A chuva havia passado, porém o cheiro de terra húmida continuava bem presente. Amontoados de neve se aglomeravam pelos prédios da faculdade, um clima gélido que combinava perfeitamente com a situação na qual aqueles jovens se encontravam.

Nenhum dos cinco parecia com vontade de falar primeiro, estavam com marcas de insônia, remorso e arrependimento estampados em suas faces pálidas. Porém alguém tinha que dar o primeiro passo e alçar a voz, senão aquele silêncio terrível continuaria como se estivessem num maldito funeral. Por isso, soltando uma baforada de fumaça antes de bater seu cigarro contra o canto da escada onde estava sentado para desprender as cinzas, Sidney Luiz Serra foi o primeiro a falar:

— Temos que seguir com nossas vidas.

Ríspido e com a voz rouca, sem deixar transparecer o grande conflito interno no qual sua mente mergulhara por causa da bendita ligação de seu pai naquela manhã. Ele ainda estava se decidindo se contava ou não sobre aquilo, mas, dada a forma pálida como seus amigos o olharam, o melhor provavelmente seria guardar esse segredo para si.
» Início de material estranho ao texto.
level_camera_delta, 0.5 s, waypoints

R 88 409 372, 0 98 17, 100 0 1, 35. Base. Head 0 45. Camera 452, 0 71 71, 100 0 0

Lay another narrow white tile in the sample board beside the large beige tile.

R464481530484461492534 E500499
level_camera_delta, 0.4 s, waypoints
— Mas nós matamos alguém! — Jeneth exclamou, as mãos enluvadas se esfregando nervosamente — Além disso, e quanto aquela coisa que nós vimos?
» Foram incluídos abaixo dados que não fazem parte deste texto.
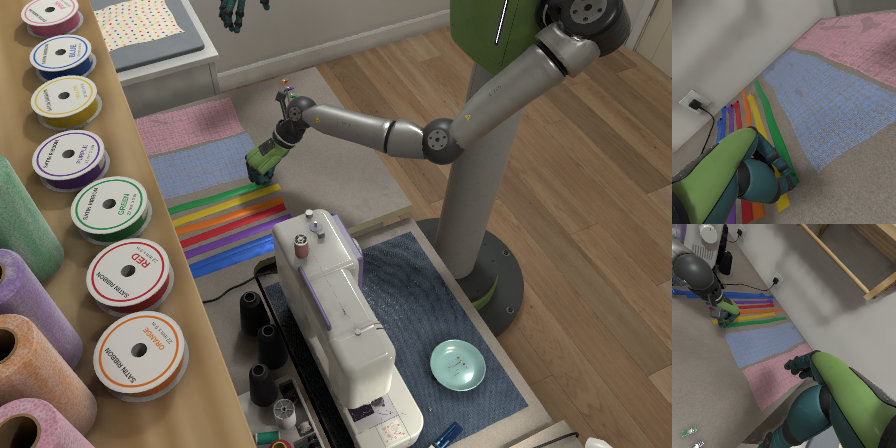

— Eu concordo com o Sid — Matheus falou resoluto — Se aquele monstro era real ou apenas fruto de um delírio coletivo, o melhor seria esquecer. Ren está morto, nós o matamos, mas ninguém vai dar por falta dele.

— Não diga coisas tão cínicas — Jesse censurou o rapaz de pele amarela — É claro que uma hora ou outra vão dar por falta dele.
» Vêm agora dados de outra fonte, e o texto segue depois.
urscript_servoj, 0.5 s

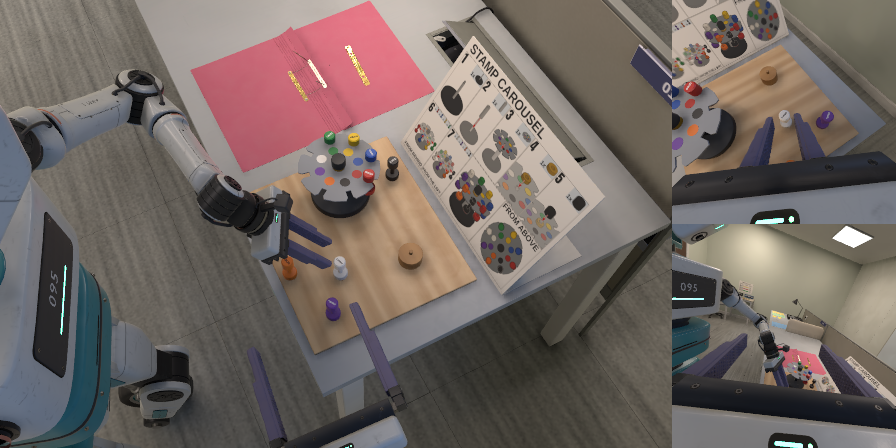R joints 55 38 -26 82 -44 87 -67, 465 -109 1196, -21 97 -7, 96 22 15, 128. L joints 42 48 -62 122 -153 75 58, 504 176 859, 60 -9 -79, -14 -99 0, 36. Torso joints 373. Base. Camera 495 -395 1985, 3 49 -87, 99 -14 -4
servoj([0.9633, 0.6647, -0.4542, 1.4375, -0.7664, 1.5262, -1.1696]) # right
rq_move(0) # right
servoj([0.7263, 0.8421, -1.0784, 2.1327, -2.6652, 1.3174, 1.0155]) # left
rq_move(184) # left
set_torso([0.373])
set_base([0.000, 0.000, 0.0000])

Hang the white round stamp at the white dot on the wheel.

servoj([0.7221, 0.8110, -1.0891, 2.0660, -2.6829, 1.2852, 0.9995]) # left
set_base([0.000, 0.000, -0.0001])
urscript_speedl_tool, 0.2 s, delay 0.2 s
— Será? — Sidney voltou a falar — O Ren não tem família, apenas o avô que tá nas portas da morte. Os únicos que podem dar por falta dele seriam seus amigos, mas aquele Cara de Fuinha não tem amigos.

— Então recomenda apenas esquecermos isso e seguir com nossas vidas?

— Exatamente.

Dizendo isso, Sid se levantou, espanando um pouco de neve que caíra em suas botas. Ele jogou a bituca de cigarro longe e, com uma postura altiva, virou-se para os amigos.

— Jeneth tem razão, nós matamos alguém, mas que se foda, ninguém se importa.

Ele começou a andar por entre os montes de neve que recobriam tudo o que se podia ver, todavia a voz de Lina o fez parar:

— Os professores... — Lentamente, ela ajeitou seus óculos acima do nariz, seu semblante era uma mistura de mistério e frieza. — Eles vão dar por falta do Ren em algum momento. Mesmo que demore, não há como fugir, uma hora irão começar as buscas.

— E o quê? Sabe quantas pessoas desaparecem por dia?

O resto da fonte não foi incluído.